Source: BusinessWeek
The online giant said it will lay off 10% of its global workforce, about 1,000 employees and several hundred temps, as the company tries to offset the impact of slower growth of the auction business. It also lowered its revenue forecast for the third quarter and announced it’s acquiring two companies, online payment outfit Bill Me Later for $945 million, and two Danish sites for $390 million.
Source: MarketWatch.com
The fight for control of Wachovia Corp. took a new twist on Sunday night as Citigroup and Well Fargo began talks in New York aimed at splitting the Charlotte-based bank and its 3,300 branches nationwide. According to people close to the situation, the New York Federal Reserve is involved in the talks, which don’t include Wachovia itself. The negotiations come as the legal war heats up, leading to worries that a prolonged battle would further harm Wachovia. In a victory for Wells Fargo, an appeals-court judge on Sunday overruled a lower court’s ruling from Saturday that would have given Citi more time to complete a deal. Meanwhile, Wachovia filed a motion in a separate court to declare invalid a restriction prohibiting it from considering other bids, and Citi filed suit against Wachovia and Wells Fargo on Monday, asking for $60 billion in damages. The judge has scheduled a hearing for tomorrow.

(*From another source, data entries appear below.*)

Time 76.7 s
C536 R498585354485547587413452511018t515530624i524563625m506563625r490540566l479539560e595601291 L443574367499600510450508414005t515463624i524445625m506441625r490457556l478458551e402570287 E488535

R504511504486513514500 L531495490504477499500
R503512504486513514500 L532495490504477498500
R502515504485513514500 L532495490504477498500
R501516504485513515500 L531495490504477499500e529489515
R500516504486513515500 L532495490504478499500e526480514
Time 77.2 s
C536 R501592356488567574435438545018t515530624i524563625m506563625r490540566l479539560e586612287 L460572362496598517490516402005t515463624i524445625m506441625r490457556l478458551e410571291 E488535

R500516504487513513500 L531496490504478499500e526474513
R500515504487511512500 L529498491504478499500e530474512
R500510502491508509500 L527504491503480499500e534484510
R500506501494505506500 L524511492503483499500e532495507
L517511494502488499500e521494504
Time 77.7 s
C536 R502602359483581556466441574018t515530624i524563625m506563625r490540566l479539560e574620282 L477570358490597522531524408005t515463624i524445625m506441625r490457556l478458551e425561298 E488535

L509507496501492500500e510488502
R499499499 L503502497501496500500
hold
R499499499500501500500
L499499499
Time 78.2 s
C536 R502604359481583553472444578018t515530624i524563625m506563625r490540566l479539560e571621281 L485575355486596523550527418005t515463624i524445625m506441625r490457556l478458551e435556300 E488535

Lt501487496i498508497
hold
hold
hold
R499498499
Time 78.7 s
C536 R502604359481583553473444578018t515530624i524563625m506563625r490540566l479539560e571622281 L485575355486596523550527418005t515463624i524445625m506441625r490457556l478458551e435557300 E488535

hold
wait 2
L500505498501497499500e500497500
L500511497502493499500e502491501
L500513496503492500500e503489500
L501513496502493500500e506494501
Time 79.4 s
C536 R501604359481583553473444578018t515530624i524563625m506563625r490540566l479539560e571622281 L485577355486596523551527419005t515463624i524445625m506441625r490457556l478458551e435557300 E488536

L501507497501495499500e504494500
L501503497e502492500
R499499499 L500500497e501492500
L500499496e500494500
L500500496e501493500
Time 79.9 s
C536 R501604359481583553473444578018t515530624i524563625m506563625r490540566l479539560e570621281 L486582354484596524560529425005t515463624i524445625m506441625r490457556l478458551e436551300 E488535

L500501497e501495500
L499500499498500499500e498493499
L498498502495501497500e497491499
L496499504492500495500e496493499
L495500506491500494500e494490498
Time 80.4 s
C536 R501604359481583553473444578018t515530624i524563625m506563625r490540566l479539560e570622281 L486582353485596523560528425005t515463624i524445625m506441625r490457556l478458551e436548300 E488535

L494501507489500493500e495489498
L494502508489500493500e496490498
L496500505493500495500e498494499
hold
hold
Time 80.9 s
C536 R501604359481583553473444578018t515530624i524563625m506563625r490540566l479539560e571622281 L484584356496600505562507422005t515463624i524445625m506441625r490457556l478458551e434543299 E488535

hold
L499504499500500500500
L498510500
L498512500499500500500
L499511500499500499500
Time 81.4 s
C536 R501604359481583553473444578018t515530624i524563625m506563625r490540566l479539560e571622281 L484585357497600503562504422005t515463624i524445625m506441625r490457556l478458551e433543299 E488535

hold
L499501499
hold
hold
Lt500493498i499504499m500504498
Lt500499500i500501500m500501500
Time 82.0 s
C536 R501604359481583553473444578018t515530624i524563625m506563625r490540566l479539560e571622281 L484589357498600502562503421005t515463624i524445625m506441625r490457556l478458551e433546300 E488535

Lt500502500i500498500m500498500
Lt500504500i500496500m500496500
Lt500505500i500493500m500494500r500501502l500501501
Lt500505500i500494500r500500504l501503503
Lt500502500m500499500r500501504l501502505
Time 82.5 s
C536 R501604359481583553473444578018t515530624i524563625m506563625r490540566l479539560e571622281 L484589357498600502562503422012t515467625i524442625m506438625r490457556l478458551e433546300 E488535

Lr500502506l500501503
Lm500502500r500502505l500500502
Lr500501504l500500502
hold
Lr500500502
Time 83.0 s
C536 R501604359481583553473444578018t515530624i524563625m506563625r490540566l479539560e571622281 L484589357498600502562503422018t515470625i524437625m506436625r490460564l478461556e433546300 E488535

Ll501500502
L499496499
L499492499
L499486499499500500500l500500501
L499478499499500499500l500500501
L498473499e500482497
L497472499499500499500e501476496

Source: Financial Times, Associated Press, Bloomberg
The largest French bank, BNP Paribas, on Monday agreed to pay $19.7 billion in cash and shares to take control of Fortis, the troubled bank that the Benelux nations rescued last week. The deal will make BNP Paribas the largest European bank as measured by deposits. The government of Belgium will become the French bank’s largest shareholder, holding an 11.7% stake in BNP Paribas.
Source: Times of London
In a bid to support faltering banks, the German government yesterday guaranteed all consumer bank deposits. German officials also bailed out Hypo Real Estate Holding, a lender that nearly collapsed last week after the failure of a $48.2 billion aid plan. Still, German Chancellor Angela Merkel expressed confidence in the health of the overall banking system. “We won’t allow the distress of one financial institution to become the distress of the whole system,” she said. Also on Sunday, Italy’s UniCredit announced an emergency $4.1 billion capital increase after its stock took a beating last week from worried investors.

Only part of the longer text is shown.